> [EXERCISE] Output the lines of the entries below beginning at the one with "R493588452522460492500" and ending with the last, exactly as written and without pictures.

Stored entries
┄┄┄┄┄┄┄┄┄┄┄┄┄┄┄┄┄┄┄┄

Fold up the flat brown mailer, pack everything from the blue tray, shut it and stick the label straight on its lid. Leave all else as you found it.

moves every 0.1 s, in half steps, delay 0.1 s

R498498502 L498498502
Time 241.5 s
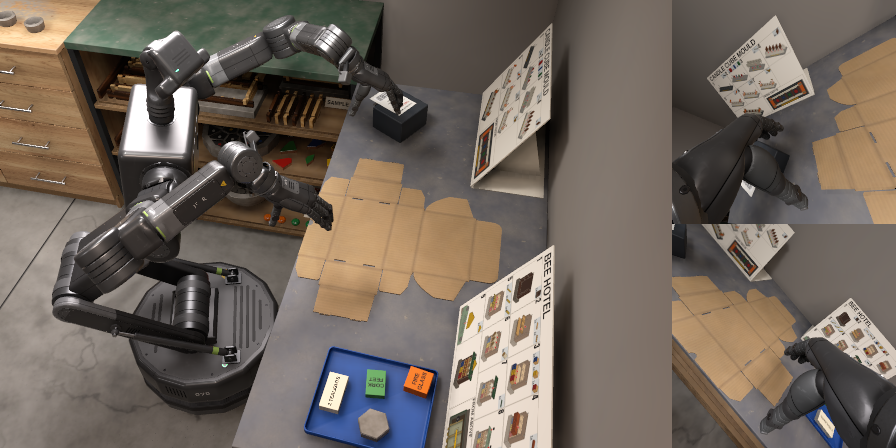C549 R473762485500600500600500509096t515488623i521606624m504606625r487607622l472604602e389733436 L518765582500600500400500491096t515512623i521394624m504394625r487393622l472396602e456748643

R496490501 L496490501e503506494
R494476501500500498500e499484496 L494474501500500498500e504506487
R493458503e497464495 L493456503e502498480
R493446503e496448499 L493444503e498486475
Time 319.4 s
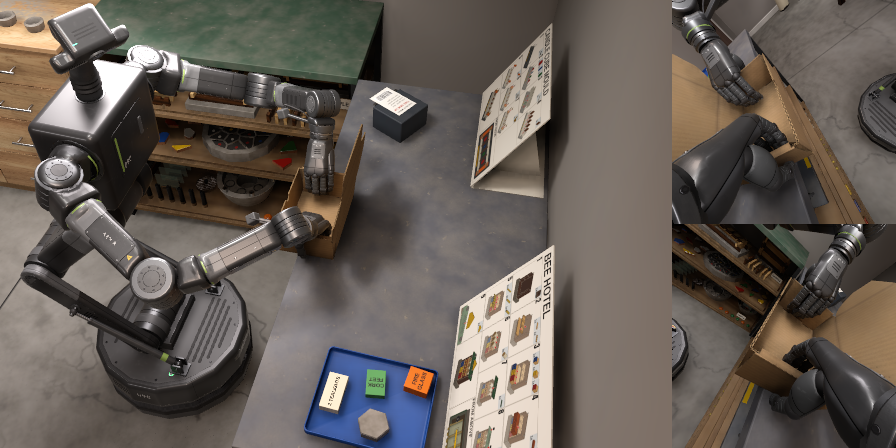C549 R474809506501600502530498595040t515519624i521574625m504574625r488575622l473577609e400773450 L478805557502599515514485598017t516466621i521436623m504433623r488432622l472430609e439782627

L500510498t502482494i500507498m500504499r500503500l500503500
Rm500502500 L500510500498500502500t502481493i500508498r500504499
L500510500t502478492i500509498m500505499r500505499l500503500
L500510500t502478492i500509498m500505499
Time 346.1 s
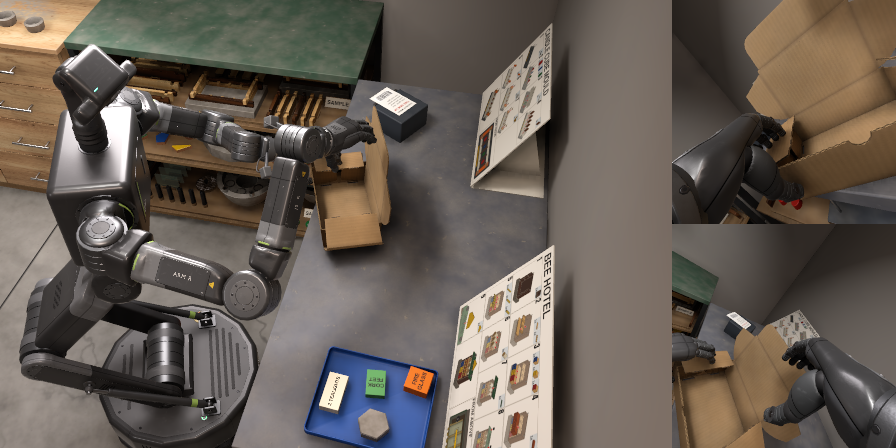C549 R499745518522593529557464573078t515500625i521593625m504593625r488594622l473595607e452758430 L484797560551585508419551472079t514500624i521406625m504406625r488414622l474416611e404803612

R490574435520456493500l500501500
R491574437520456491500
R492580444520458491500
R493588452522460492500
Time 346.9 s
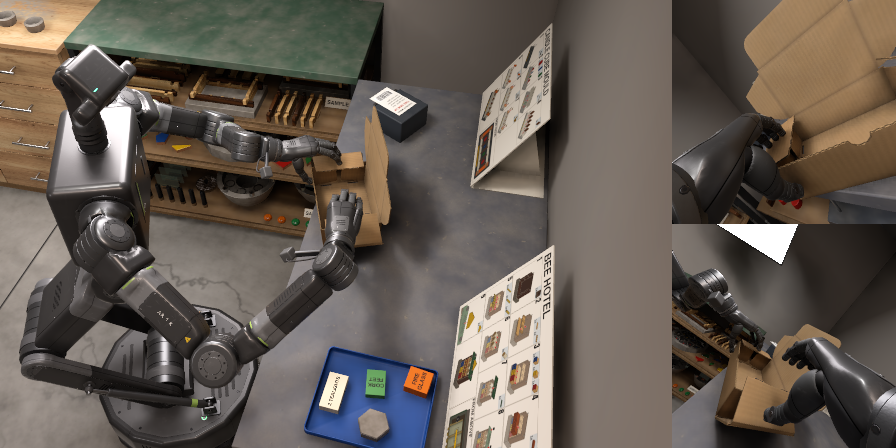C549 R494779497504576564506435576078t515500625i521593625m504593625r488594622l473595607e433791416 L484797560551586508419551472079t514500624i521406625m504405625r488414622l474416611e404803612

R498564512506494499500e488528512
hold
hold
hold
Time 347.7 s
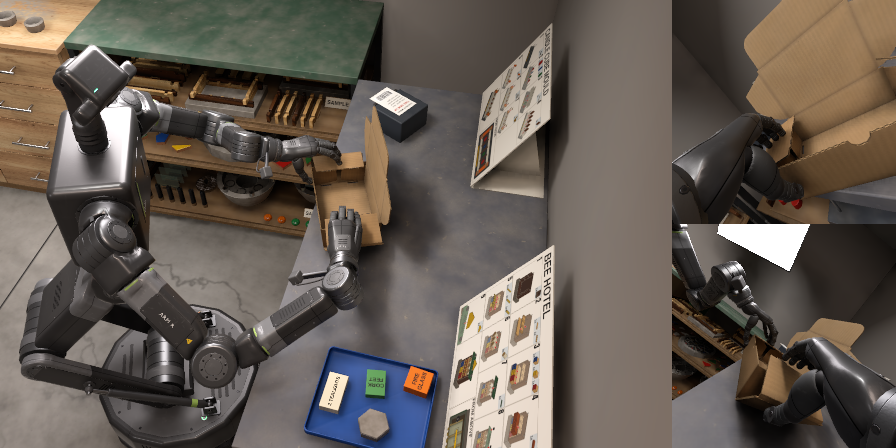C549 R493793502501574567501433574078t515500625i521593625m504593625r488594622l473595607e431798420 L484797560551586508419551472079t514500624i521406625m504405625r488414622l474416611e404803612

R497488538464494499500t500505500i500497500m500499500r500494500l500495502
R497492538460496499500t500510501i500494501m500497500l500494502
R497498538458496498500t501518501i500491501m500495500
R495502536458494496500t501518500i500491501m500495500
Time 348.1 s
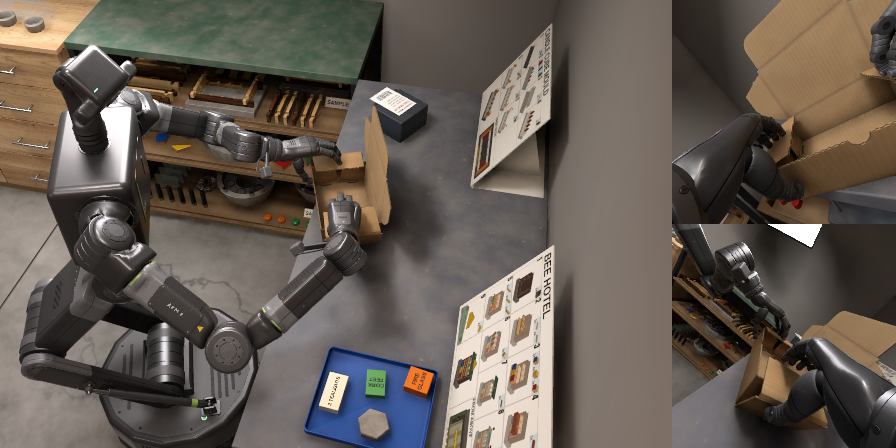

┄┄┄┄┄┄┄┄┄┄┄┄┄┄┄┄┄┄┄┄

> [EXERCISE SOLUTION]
R493588452522460492500
Time 346.9 s
C549 R494779497504576564506435576078t515500625i521593625m504593625r488594622l473595607e433791416 L484797560551586508419551472079t514500624i521406625m504405625r488414622l474416611e404803612

R498564512506494499500e488528512
hold
hold
hold
Time 347.7 s
C549 R493793502501574567501433574078t515500625i521593625m504593625r488594622l473595607e431798420 L484797560551586508419551472079t514500624i521406625m504405625r488414622l474416611e404803612

R497488538464494499500t500505500i500497500m500499500r500494500l500495502
R497492538460496499500t500510501i500494501m500497500l500494502
R497498538458496498500t501518501i500491501m500495500
R495502536458494496500t501518500i500491501m500495500
Time 348.1 s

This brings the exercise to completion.